数字信号处理器是一种适合完成数字信号处理运算的处理器。
20世纪60年代以来,随着计算机和信息技术的飞速发展,数字信号处理技术应运而生并得到迅速的发展。
在过去的二十多年的时间里,数字信号处理已经在通信等领域得到极为广泛的应用。
数字信号处理是利用计算机专用处理设备,以数字形式对信号进行采集、变换、滤波、估值增强、压缩、识别等处理,以得到符合人们需要的信号形式。
它是以众多学科为理论基础的,它所涉及的范围极其广泛。
例如,在数学领域,微积分、概率统计、随即过程、数值分析等都是数字信号处理的基本工具,与网络理论、信号与系统、控制论、通信理论、故障诊断等也密切相关,近来新兴的一些学科,如人工智能、模式识别、神经网络等,都与数字信号处理密不可分。
可以说,数字信号处理是把许多经典的理论体系作为自己的理论基础,同时又使自己成为一系列新兴学科的理论基础。
1.2 《数字信号课程》特点《数字信号处理》课程是一门理论和技术发展十分迅速、应用非常广泛的前沿性学科,他的理论性和实践性都很强,他的特点是:(1)要求的数学知识多,包括高等代数、数值分析、概率统计、随机过程等。
(2)要求掌握的基础知识强,网络理论、信号与系统是本课程的理论基础。
(3)与其他学科密切相关,即与通信理论、计算机、微电子技术不可分,又是人工智能、模式识别、神经网络等新兴学科的理论基础之一。
选择用MATLAB进行课程设计:MATLAB语言是一种广泛应用于工程计算及数值分析领域的新型高级语言,MATLAB功能强大、简单易学、编程效率高,深受广大科技工作者的欢迎。
特别是MATLAB还具有信号分析工具箱,不需具备很强的编程能力,就可以很方便地进行信号分析、处理和设计。

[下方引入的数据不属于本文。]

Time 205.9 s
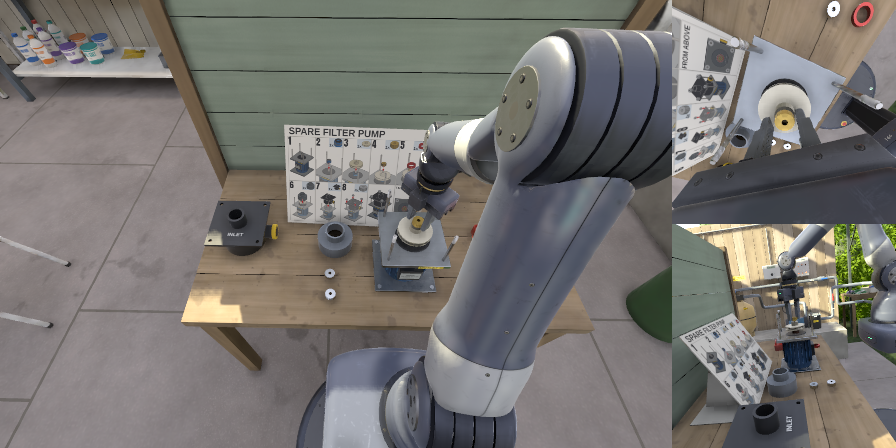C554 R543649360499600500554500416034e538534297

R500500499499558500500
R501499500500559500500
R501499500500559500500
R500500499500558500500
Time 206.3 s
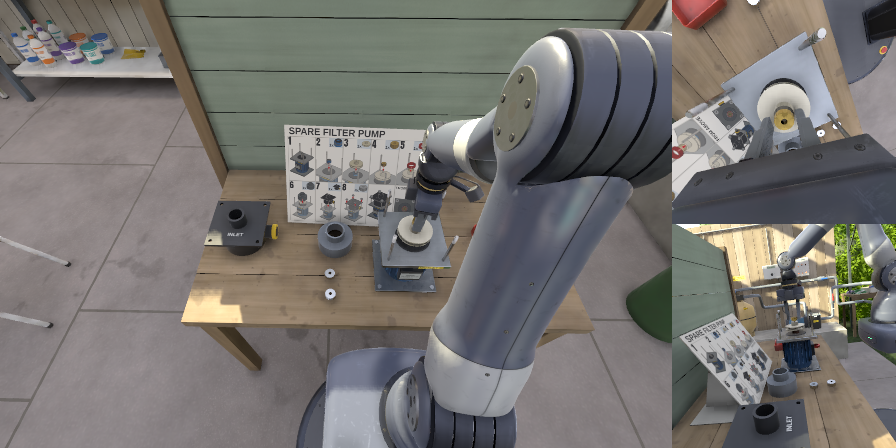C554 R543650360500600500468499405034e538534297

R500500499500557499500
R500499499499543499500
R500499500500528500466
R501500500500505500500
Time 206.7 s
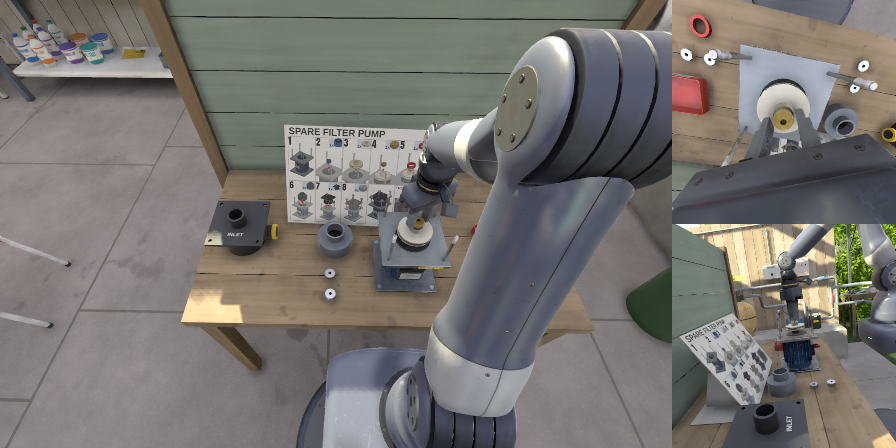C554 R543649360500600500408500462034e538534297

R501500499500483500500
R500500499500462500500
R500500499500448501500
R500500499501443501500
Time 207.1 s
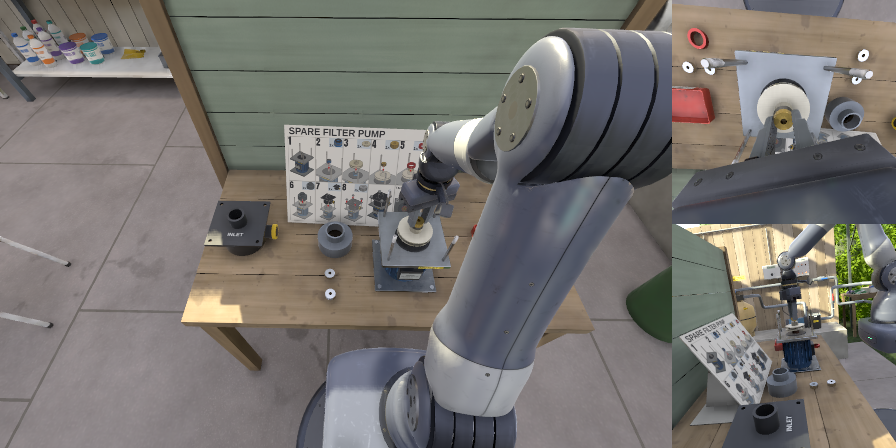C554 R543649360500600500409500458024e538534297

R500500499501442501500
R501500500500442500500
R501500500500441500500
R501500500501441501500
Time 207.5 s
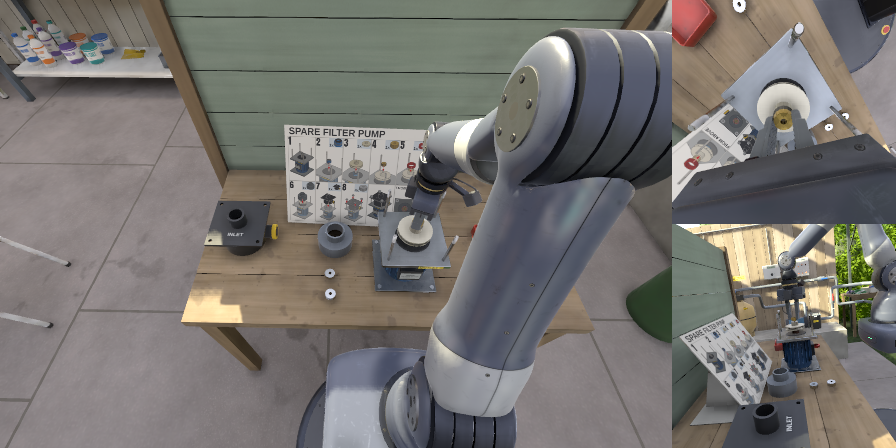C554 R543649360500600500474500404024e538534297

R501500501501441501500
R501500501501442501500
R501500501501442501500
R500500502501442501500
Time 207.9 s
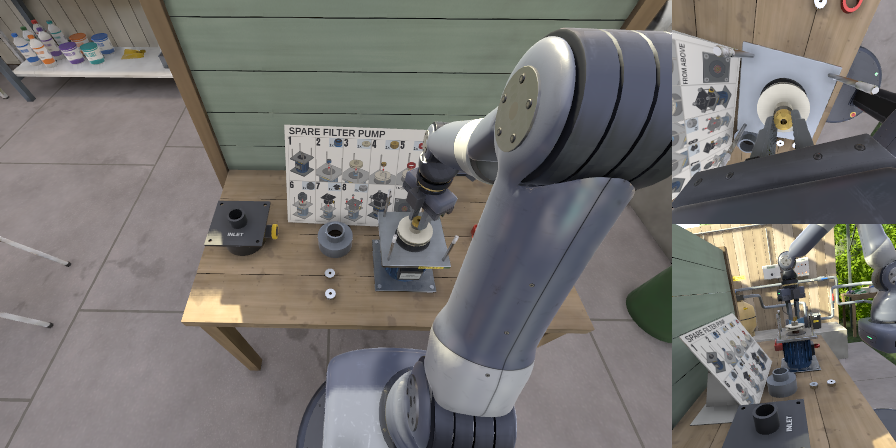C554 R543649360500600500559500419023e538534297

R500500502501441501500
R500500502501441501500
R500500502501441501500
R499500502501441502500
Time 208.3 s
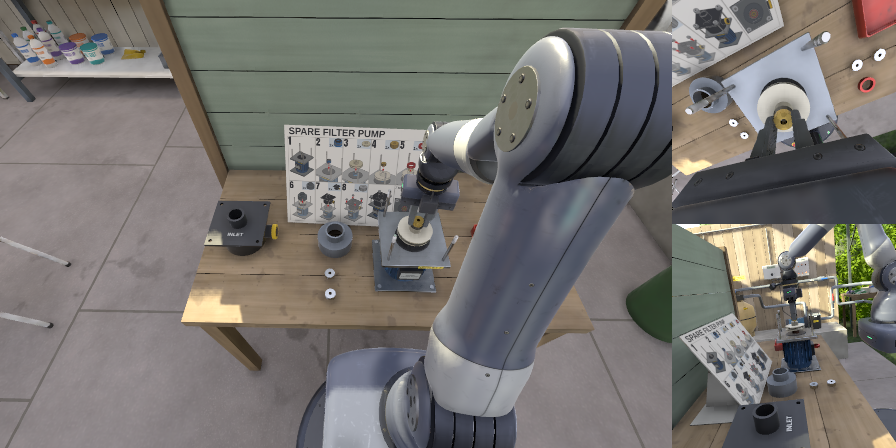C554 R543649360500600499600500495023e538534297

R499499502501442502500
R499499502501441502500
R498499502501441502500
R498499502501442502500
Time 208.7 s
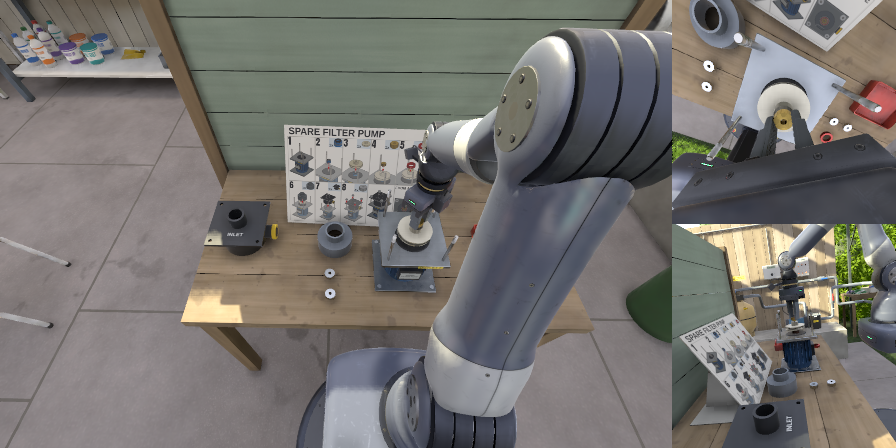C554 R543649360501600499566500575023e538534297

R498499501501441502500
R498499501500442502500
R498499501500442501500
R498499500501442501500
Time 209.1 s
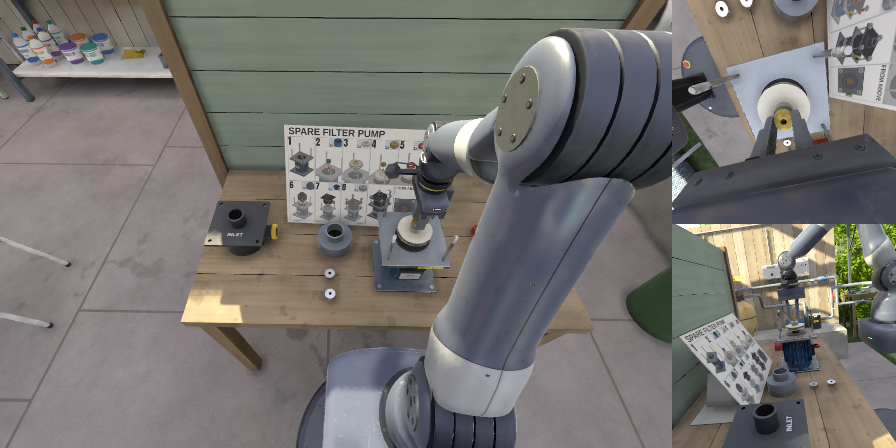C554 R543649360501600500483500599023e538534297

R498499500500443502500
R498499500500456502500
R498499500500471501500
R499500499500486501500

1.3 软件介绍MATLAB是矩阵实验室(Matrix Laboratory)的简称,是美国MathWorks公司出品的商业数字数学软件,用于算法开发、数据可视化、数据分析以及数值计算的高级技术计算语言和交互式环境,主要包括MATLAB和Simulink两大部分。
MATLAB和Mathematica、Maple并称为三大数学软件。
它在数学类科技应用软件中在数值计算方面首屈一指。
MATLAB可以进行矩阵运算、绘制函数和数据、实现算法、创建用户界面、连接其他编程语言的程序等,主要应用于工程计算、控制设计、信号处理与通讯、图像处理、信号检测、经融建模设计与分析等领域。
MATLAB的基本数据单位是矩阵,它的指令表达式与数学、工程中常用的形式十分相似,故用MATLAB来解答问题要比用C,FORTRAN等语言完成相同的事情简捷的多,并且mathworks也吸收了像Maple等软件的优点,使MATLAB成为一个强大的数学软件。
在新的版本中也加入了对C,FORTRAN,C++,JAVA的支持。
可以直接调用,用户也可以将自己编写的实用程序导入到MATLAB函数库中方便自己以后调用,此外许多的MATLAB爱好者都编写了一些经典的程序,用户可以直接进行下载就可以用。
1.4 MATLAB及数字信号处理MATLAB是矩阵实验室之意。
除具备卓越的数值计算能力外,它还提供了专业水平的符号计算,文字处理,可视化建模仿真和实时控制等功能。
MATLAB的基本数据单位是矩阵,它的指令表达式与数学,工程中常用的形式十分相似,故用MATLAB来解决问题要比用C,FORTRAN等语言完全相同的事情简捷得多,可以将自己编写的实用程序导入到MATLAB函数库中方便在新的版本中也加入了对C,FORTRAN,c++,JAVA的支持。
可以直接调用,用户也可以将自己编写的实用程序导入到MATLAB函数库中方便自己以后调用。
信号时数字信号处理领域中最基本、最重要的概念。
简单地说,信号就是信息的载体,是信息的物理体现。
信号既可以分为时间连续、幅度也连续的模拟信号和时间和幅度上都经过量化的数字信号,也可以划分为连续时间信号和离散时间信号。
几乎在科学技术的每一领域,为了信号的提取,都要进行信号处理,就是以数值计算的方法对信号进行采集,变换,综合,估计,与识别的加工处理过程,借以达到提取信息和便与应用的目的。